Smokies Life
- Formation: 1953
- Type: Nonprofit
- Tax ID no.: 62-0576032
- Legal status: 501(c)(3)
- Headquarters: Gatlinburg, Tennessee
- Board Chair: Geoff Cantrell
- Chief Executive Officer: Laurel Rematore
- Board of directors: Geoff Cantrell; Jill Thompson; Lisa Davis; Janet Houston-Hickman; Mitch Crisp; Jerry DeWeese; Laura Jones; Laurie Macnair; Ed McAlister; Janet McCue; Royce Pevy; Brian Railsback
- Website: https://smokieslife.org/

= Smokies Life =

U.S. nonprofit organization

Smokies Life is a nonprofit organization that supports Great Smoky Mountains National Park in the southeastern United States. It was authorized by Congress in 1953 to support the Park's educational, scientific, and historical programs.

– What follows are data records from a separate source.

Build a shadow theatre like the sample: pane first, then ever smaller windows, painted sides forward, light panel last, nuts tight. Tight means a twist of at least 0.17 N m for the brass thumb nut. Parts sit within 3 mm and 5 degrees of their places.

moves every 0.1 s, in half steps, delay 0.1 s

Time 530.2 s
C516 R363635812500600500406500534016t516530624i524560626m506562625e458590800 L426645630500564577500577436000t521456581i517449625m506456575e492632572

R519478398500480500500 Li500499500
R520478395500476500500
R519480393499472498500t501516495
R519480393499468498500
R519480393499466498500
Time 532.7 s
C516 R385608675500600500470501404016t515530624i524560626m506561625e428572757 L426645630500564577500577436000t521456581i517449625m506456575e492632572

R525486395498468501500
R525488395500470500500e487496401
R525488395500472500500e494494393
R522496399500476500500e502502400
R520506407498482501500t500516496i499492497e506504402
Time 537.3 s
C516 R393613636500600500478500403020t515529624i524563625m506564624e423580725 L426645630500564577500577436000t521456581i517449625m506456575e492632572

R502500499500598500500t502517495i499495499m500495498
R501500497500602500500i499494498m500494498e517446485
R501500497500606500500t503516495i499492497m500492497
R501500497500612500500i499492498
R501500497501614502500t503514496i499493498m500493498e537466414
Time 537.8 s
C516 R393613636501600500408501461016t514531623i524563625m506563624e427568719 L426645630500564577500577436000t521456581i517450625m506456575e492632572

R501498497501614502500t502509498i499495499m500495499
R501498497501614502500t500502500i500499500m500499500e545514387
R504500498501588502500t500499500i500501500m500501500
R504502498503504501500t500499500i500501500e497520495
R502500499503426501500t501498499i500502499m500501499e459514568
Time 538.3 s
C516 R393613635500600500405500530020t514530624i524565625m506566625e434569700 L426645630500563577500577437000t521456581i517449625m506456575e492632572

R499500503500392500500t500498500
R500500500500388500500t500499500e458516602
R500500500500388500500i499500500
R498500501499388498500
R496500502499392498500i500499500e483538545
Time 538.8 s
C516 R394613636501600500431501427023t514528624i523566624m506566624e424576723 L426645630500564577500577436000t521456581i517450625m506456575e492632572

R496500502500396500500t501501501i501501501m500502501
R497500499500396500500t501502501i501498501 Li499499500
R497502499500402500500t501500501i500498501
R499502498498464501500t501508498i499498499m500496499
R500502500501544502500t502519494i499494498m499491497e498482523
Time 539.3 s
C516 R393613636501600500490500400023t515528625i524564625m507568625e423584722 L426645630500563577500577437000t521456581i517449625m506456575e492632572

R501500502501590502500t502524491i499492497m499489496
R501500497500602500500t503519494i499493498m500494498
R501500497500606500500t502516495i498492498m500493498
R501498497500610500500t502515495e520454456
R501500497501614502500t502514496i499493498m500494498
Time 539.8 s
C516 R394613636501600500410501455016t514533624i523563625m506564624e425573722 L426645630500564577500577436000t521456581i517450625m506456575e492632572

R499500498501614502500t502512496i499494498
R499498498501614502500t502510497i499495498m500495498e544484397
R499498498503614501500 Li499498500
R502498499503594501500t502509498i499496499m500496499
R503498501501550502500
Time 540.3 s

Smokies Life supports the National Park Service through sales, labor, donations, and volunteering. Efforts include: distribution and publication of educational books and guides, funding visitor center exhibits and artifact collections, sponsoring free historic demonstrations and festivals, funding the Park's library, and helping to fund the environmental education program at the Institute at Tremont.

Since its creation in March 1953, Smokies Life has contributed over $30 million in aid to the Park, including the $3 million in construction costs for the Oconaluftee Visitor Center, opened in April 2011.

Smokies Life was previously known as Great Smoky Mountains Association until February 1, 2024.